Now here's where it goes off the rails a bit for me. The plot suddenly switches from Phoebe's romance with Fairfax to Elsie's. Elsie cannot marry her jester boyfriend, because she is already married to Fairfax, who failed to die. The jester and head jailer cook up a scheme where they claim to have shot Fairfax in the river, which frees up Elsie to marry the jester and removes the jailer's competition for Pheobe. But, Fairfax, having figured out that Elsie is his wife, proceeds to woo her under the jester's nose as Leonard. Elsie must refuse, of course, which endears her to the lord.

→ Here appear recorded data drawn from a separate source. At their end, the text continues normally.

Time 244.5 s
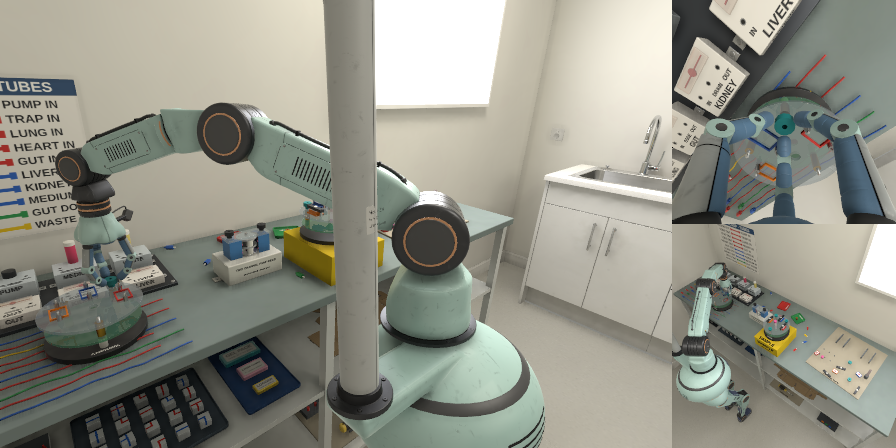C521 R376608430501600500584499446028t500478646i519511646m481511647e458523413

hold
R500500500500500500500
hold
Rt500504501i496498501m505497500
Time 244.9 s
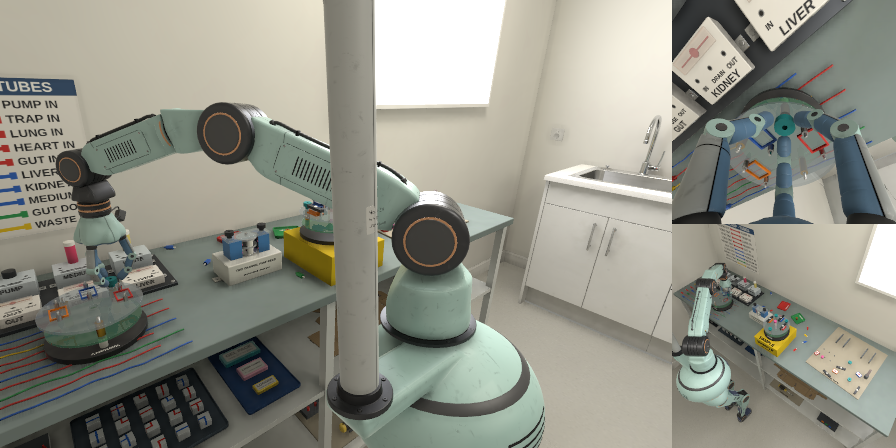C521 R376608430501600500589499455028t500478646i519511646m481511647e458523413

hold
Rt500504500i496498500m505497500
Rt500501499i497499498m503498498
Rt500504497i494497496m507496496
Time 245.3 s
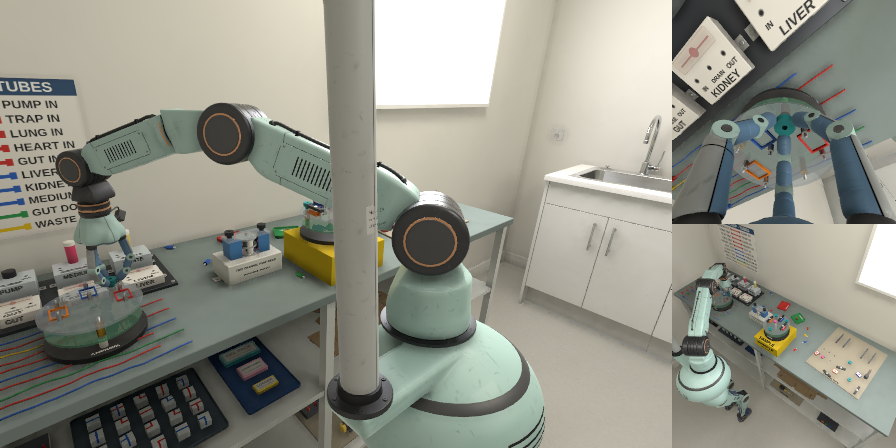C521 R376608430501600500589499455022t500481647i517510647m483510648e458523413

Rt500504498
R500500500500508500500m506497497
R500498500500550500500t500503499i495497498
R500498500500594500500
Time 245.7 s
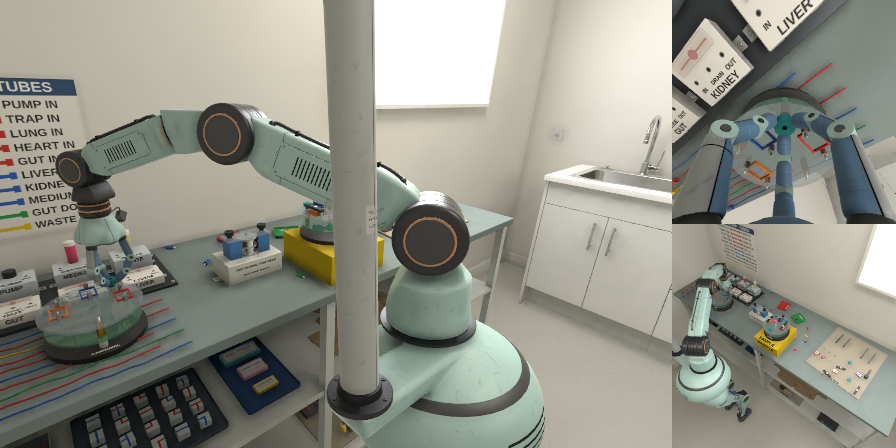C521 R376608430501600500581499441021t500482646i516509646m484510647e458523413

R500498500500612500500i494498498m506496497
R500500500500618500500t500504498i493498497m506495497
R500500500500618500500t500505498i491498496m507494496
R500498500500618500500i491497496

And the Meryll's plan starts to fall apart. Pheobe, jealous of Elsie, inadvertently reveals to the jailer that Fairfax still lives, and must agree to marry the jailer to keep his silence. The Sergeant is similarly trapped and forced into agreeing to marry the Tower's housekeeper, the formidable Dame Carruthers. Word comes that Fairfax is pardoned, and Fairfax comes to claim his bride, who is heartbroken because she now loves Leonard. She is delighted to see that Fairfax is her Leonard, and after a reprise of "I have a song to sing - o", takes her place with her husband, and the jester collapses in grief.
And what the hey? I feel like I'm missing something - not in the performance, not in the songs, not in the opera's internal logic (of which, we are informed, we should take the immortal advice " Repeat to yourself its just a show, you really should relax"), but in how it is framed as a story. We're set out with the idea that this is the story of Meryll's family springs the lord who Pheobe is sweet on. But by the end, the play is really about the jester and Elsie, who are parted as Elsie ascends to a new social station, while Meryll and Pheobe are trapped in engagements they do not want.
What happened here? Only Elsie gets a happy ending, but that's a bit wobbly given that her noble husband is more than a bit shallow and a cad - Happy to dally with Phoebe while still officially married to Elsie, and only brought back into the fold by Elsie's loyalty to him. And even then he plays her, wooing her as Leonard and causing her further heartbreak. And the original conspirators, who are not presented as horrible people, are lashed into their own unwanted marriages. The jester falls insensible. None seem to have done anything to deserve their fates.
All this may be in the nature of stage roles for singers. As far as I can tell (in G&S, at least), tenors tend to be the romantic leads, but their characters are rather cloth-headed, vain, and unempathic. Soprano parts also skew to the brainless end of the category. Mezzo's are usually the sidekick/best friend of the Soprano, until they become women of a certain age, where they become a formidable contraltos - marriage hungry and dominating. And the baritones get all the good characters and all the good laughs.
And this is a "serious" Gilbert & Sullivan - lacking the mocking of British customs and politics, much of the normal topsy-turvey legalisms, and, despite the arrival of the pardon at the end, does not feel like a god has been cranked out of a machine. And the music is extremely strong, a step above most. But the framework of the plot, even ignoring the internal logic, leaves me puzzled.
So, excellence performance, which makes me extremely happy to be in a part of the country that has such things. I think I just need to figure out how this comic opera thing is supposed to work.